Friday, November 13, 2020

You Hated (10/21/2020). -M.Weisgerber

You hated lying in that grave of a body that for so long made
up all the bitter hairs the fruit, the teeth rotting out between your smile, I 
hating the way this bed is larger now, so empty there that the thought of mad
ness goes way further than your lost deeds or mine.

You hated the way I grinned, loved there in the dead of night with I and this sickness 
missed you so much as to fret and worry and I didn't think to sleep or nod or drink since
deep of that poisin you tend to so deep, its well runneth over 
beyond your back gate, the far stoop, out the drive out to where your land ends where

the wood it rots, my heart it rots, the heat it rots it out too, all
the very last sweating part of hatred that I have for anything as
the grave opens wide and I tumble right in, by
your arms only now by your sides (when all I want, the molecules themselves crave to fall right in)
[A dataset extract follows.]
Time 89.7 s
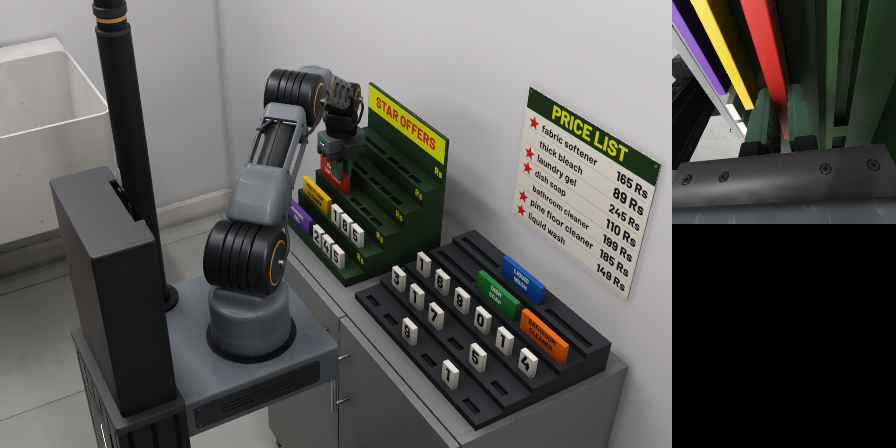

You hated that body of a grave so long, that I started to wonder why I cared and I and if
that tide could ever be beat (I should have fallen right in, swam so out to see) and I
out on the front porch now having to glance back as I walk away and I wondering if
the nails will give away and that timber one day will simply cave on down, inward.  

Take this hammer then, see what goodness a head can hold.  
Swing batter batter...if only one for park, then try one for the road.